= Harinagar, Bihar =

Village in Bihar, India

Harinagar is a small village in Bihar, India.

== Language ==
Maithili is primary spoken all over the village and no other language is being practiced. The officers, who are outside of the Maithili speaking territory, use Hindi as a connecting language. Maithili is recognized as an official language in India in the 8th Schedule of the Indian Constitution.

== Population ==
The population of the village is composed of various varna people. All four varna (i.e. Brahman, Kshatriya, Vaishya, and Shudra) are represented in the village, out of which the Brahmans are in the majority. According to the census of 2011, the total population of the village is 6,895.

== Demographics ==
The population of the village is also classified on the basis of caste, geographical position and other factors.

=== Local division ===
The village is divided into Lakshmipur (popularly - Puwari Tola), Jagir Tola, Rajua Tola, Dharisham Tola, Mallah tola, Chamartoli or Musahari (the place for lower caste people outside of the village), Kursham, etc.
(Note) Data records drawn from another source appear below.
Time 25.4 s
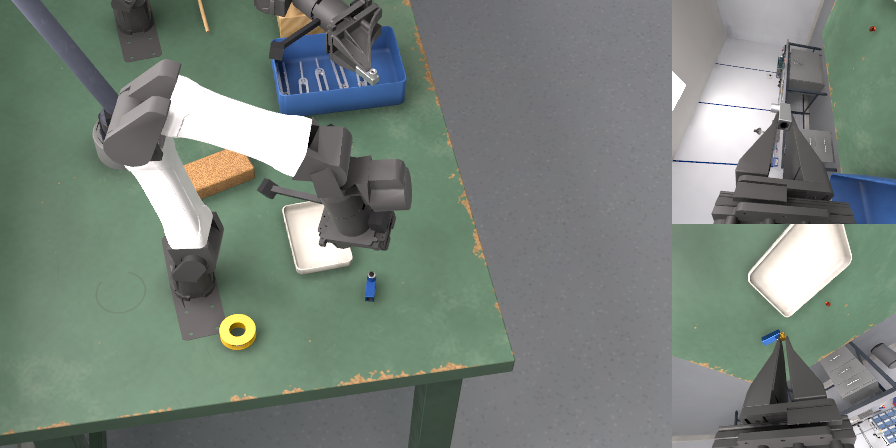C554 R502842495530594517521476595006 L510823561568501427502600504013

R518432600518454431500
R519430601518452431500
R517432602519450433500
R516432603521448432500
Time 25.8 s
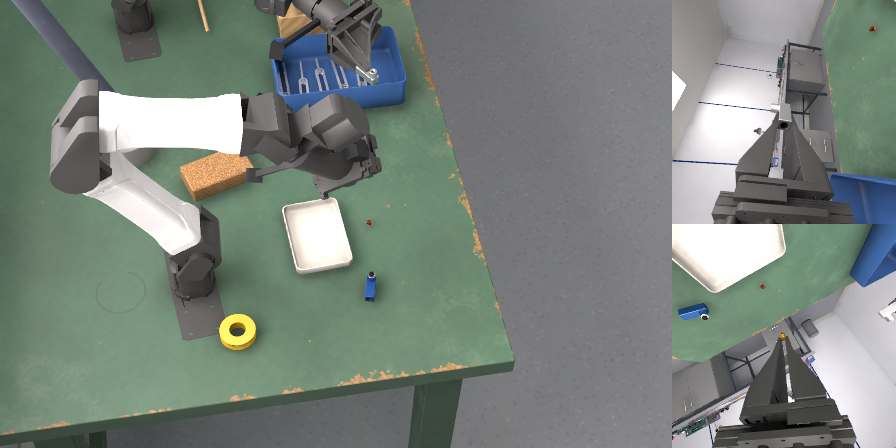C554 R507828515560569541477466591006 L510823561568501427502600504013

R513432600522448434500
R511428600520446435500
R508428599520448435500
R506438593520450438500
Dharisham also contains Paasi people.

=== Administration ===
Harinagar comes under Samastipur parliamentary constituency, and it comes under Kusheshwar West Assembly constituency. Both constituencies are kept reserved for Scheduled Caste and Scheduled Tribe people.

== Public amenities ==
The village is equipped with the Higher Secondary Kasturaba Gandhi Girls School with a hostel facility for the girls from lower caste backgrounds. There is a secondary high school. There are three primary schools up to 5th class.

The village has four Anganbaadi centers, and four Asha Kiran runs with the collaboration of UNICEF. There is a railway connectivity. The station code is HIR.

The village also enjoys electricity supply for a long time.

== Transport ==
Harinagar is connected by road as well as by railway. Anyone can reach the village by bike, car, buses or rail via Darbhanga Junction. There are two popular places near the village; one is Ber Chock and another is Supaul Bazar. From these two places, anyone can get a vehicle to reach the village. However, these facilities are only available up to 6:00 PM local time.

== Festivals ==
The villagers celebrate almost all Hindu festivals like Holi, Diwali/Deepawali, Kali Puja (worship), Chhath Puja, Maha Shivratri, and Basant Panchami. Among all the festivals, Judi-Sheetal is the most famous one in Harinagar. It is celebrated on 14 or 15 April each year.

== Temples ==
Harinagar contains One Shiv Temple, two Hanuman temples, a Kali temple, a Radha Krishna Campus and three Deehbaar Palaces.

It is notable that the whole population of Harinagar is of Hindu belief. No people with other religious beliefs reside there. Most of them are Bhaman by caste.

== Economy of village ==
The economy of the village is largely dependent on agriculture and pastoral work, as the villagers do not have any other option to work with industry. The villagers go out of the village in the quest of jobs in big cities where they work in industries and drive auto-rickshaws. The educated people work as teachers, doctors, supervisors, team-leaders, and engineers.

== Challenges before the villagers ==
The villagers are facing many challenges to fulfill the needs of their family. Employment problems are the biggest issue.

Struggling for quality education is the most important obstacle which hinders the development of the village. It is a big misfortune of the village that in spite of having so many educational institutions, the villagers still have to struggle for quality education. The teachers in these schools are less qualified as their degrees say. If one or two of them are qualified, they have been given extra educational duties to attain. In spite of all these difficulties, a significant change has occurred in the education system of the village. The majority of the students go for higher education, showing victory in several fields of study.

The position of women in the village is deteriorating, as Pardah systems are still prevalent, and they are not allowed to get higher education. In the last few years a significant check has been seen, but the treatment of women still has far to go.